Understanding Users’ Paths to Subscription: Content Attribution Scoring for Editorial Decision-Making

Deep.BI’s Deep Content Attribution Score (DCAS) is designed to create impactful insights for editorial and data team decision making. We are excited to present the newest expansion of DCAS, which has been designed to help editorial decipher content value by taking a deeper look at article performance in driving user engagement and conversion.

Following in true reader-first fashion, we know that by using DCAS to visualize a user’s progressive path to subscription, we are able to generate much more valuable insights about the value of content than those provided by outdated metrics (such as last-click attribution or simple pageviews). This yields a much better user experience and the delivery of content that matters to the reader.

Knowing the realities of an article’s effect on users can strongly impact editorial strategy. Clearly, content is no longer simply news. It is now a significant driver for engagement, as well as the key for converting users. With the insight that DCAS provides, editorial teams can now focus on getting the most from their content.

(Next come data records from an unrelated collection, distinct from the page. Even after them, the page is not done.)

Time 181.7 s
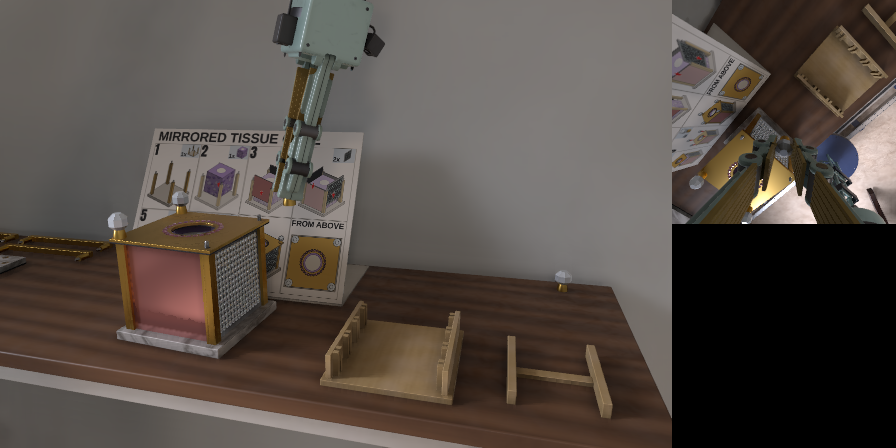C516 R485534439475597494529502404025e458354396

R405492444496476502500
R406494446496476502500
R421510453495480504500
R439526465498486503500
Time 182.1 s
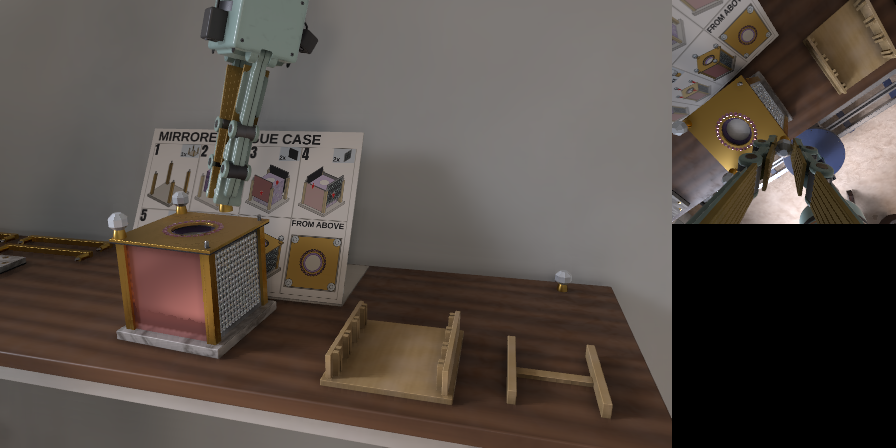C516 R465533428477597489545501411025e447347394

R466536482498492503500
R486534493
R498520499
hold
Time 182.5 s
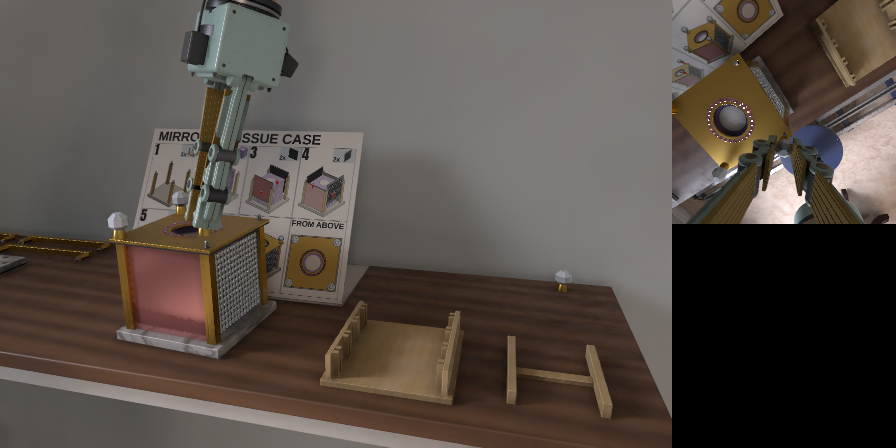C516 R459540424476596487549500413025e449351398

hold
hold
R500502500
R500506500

A Deeper Look: How did they get there?

The Attribution Score is comprised of two scores; the first is the Acquisition Score, and the second, the Conversion Score.

The Content Acquisition Score 

This score is heavily focused on article order - the number and timing of article reads, and to a lesser degree on time to acquisition. Looking at the graph, it is clear that the score is decaying exponentially from the first encounter until the final moment. 

Despite the apparent gap in time between initial interest and further engagement, the score remains consistent as the user is re-acquired and becomes an engaged reader.

Deep.BI Content Acquisition Score

The Content Conversion Score

This score grows exponentially from the very first engagement and is based heavily on time to subscription with some consideration for article order. Looking at the graph, it is clear that as the subscription moment approaches, the content is scored similarly; depending on the user behavior. For example, if 4 articles were read during one session, their scores are almost identical, while those that have a time gap between them receive a slightly higher score since they contributed more to habit formation.

The last piece of the puzzle is the content consumed in the last 24 hours - this content receives a larger bonus. The key here is the following: user conversion into a subscriber depends heavily on their habit of using the site/app/digital asset that the publisher offers. This habit eventually culminates in an engagement level at which the user decides to subscribe - those last articles are given a much higher score due to their push for the user to see value in the subscription.

To explain further, as each article is read it will receive both a Conversion and an Acquisition Score, however as articles read early in the subscription funnel do not contribute much to a user’s Conversion Score , these will receive a conversion score of almost, but not quite, zero.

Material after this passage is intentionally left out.